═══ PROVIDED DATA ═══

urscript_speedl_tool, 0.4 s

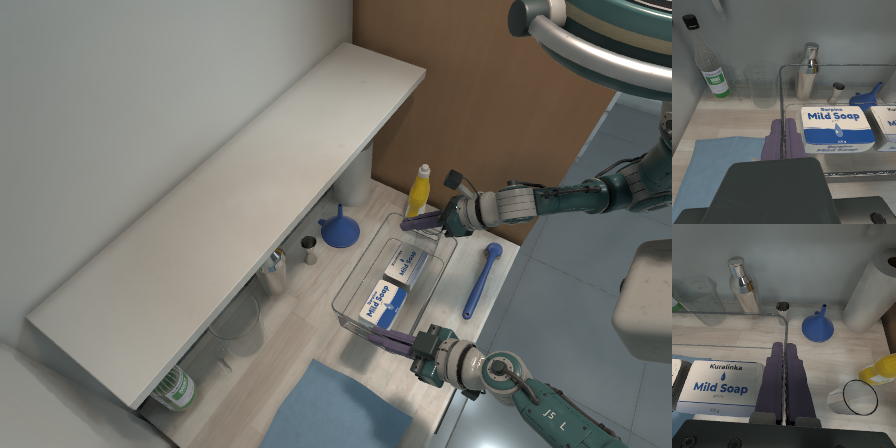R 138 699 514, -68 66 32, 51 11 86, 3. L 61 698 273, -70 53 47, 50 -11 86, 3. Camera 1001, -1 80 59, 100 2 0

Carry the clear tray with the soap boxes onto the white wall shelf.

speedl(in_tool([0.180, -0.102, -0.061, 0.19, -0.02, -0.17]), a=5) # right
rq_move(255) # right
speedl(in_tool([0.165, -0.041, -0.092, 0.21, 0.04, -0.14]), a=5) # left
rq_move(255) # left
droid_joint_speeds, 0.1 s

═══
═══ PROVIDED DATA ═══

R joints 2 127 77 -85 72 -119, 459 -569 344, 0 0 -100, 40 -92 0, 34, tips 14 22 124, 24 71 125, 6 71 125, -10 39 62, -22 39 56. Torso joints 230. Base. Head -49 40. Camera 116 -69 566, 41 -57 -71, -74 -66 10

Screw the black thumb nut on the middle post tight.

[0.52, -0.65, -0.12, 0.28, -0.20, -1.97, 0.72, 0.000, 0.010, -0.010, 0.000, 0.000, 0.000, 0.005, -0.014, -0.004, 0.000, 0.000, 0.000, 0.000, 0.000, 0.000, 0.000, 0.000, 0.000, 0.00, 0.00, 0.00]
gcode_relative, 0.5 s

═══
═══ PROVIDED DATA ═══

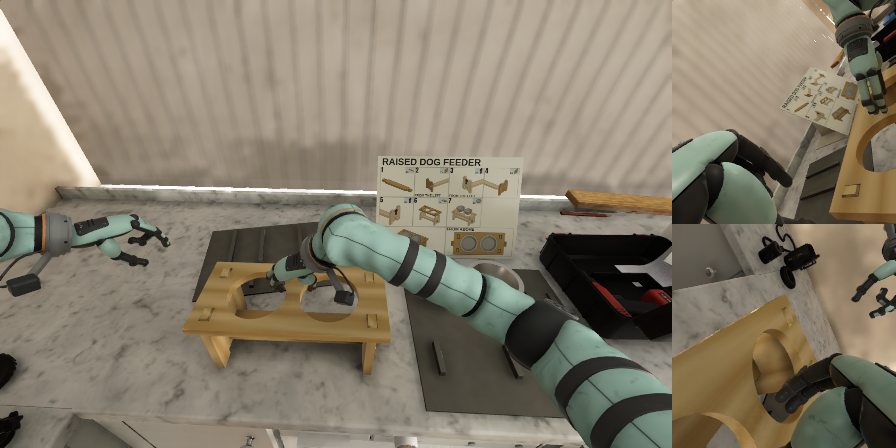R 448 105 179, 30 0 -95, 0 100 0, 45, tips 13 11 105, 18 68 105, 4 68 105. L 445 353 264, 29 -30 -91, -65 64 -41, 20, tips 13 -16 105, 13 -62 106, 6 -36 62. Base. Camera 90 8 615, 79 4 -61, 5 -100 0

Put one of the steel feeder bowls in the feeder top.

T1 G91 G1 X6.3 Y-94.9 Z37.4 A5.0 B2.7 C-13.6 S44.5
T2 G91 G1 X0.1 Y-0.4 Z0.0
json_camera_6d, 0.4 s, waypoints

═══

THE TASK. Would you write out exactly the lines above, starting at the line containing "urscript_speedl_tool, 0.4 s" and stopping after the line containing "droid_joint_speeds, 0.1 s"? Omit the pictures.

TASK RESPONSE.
urscript_speedl_tool, 0.4 s

R 138 699 514, -68 66 32, 51 11 86, 3. L 61 698 273, -70 53 47, 50 -11 86, 3. Camera 1001, -1 80 59, 100 2 0

Carry the clear tray with the soap boxes onto the white wall shelf.

speedl(in_tool([0.180, -0.102, -0.061, 0.19, -0.02, -0.17]), a=5) # right
rq_move(255) # right
speedl(in_tool([0.165, -0.041, -0.092, 0.21, 0.04, -0.14]), a=5) # left
rq_move(255) # left
droid_joint_speeds, 0.1 s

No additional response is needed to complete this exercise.